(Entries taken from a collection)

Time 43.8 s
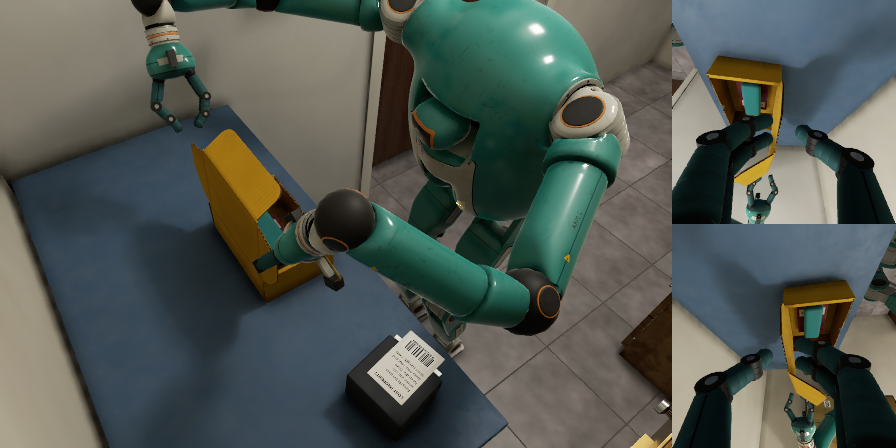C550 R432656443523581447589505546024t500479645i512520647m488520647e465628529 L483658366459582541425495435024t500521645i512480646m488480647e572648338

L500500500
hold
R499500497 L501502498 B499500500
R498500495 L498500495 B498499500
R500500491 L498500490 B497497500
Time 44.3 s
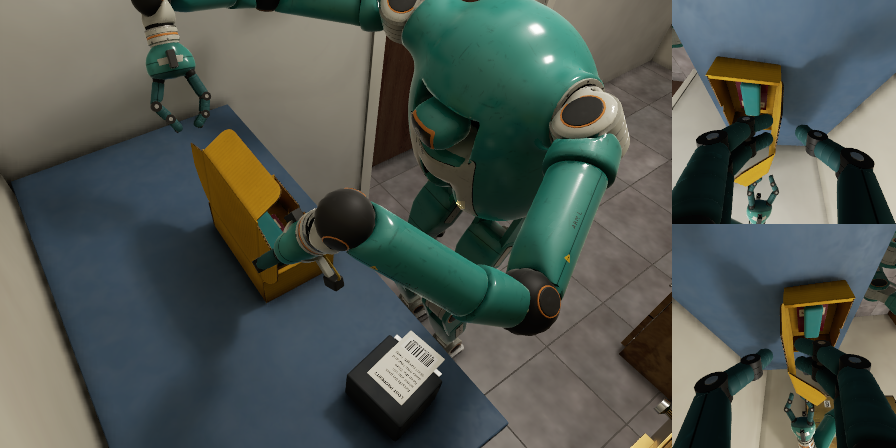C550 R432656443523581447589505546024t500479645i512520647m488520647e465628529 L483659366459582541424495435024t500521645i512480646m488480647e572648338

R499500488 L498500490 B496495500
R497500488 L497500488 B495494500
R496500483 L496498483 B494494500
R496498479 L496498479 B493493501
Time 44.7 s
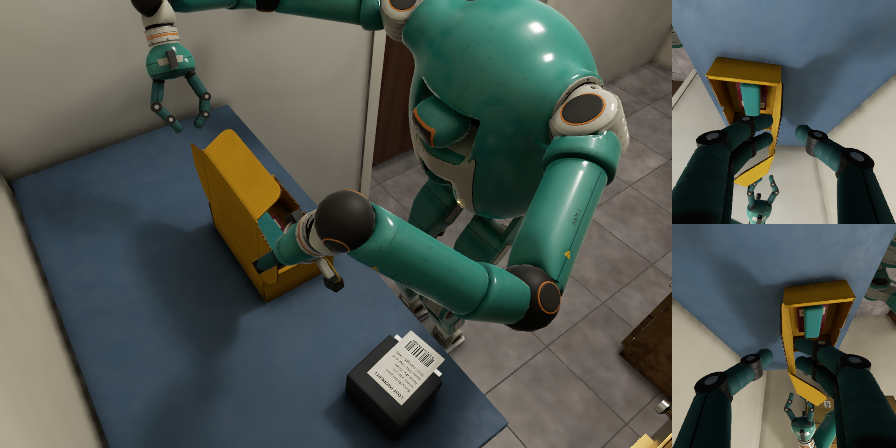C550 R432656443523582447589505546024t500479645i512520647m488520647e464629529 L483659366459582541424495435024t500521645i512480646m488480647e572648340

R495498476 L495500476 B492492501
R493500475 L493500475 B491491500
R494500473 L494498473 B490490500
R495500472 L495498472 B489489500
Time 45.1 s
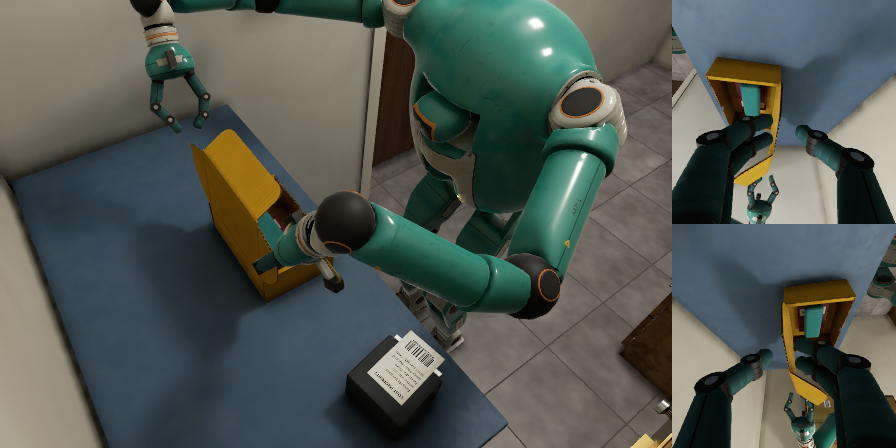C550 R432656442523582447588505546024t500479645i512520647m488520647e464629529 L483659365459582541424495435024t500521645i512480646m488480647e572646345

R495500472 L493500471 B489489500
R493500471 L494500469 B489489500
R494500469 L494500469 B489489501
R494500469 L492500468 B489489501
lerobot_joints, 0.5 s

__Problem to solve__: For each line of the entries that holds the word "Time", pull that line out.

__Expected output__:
Time 43.8 s
Time 44.3 s
Time 44.7 s
Time 45.1 s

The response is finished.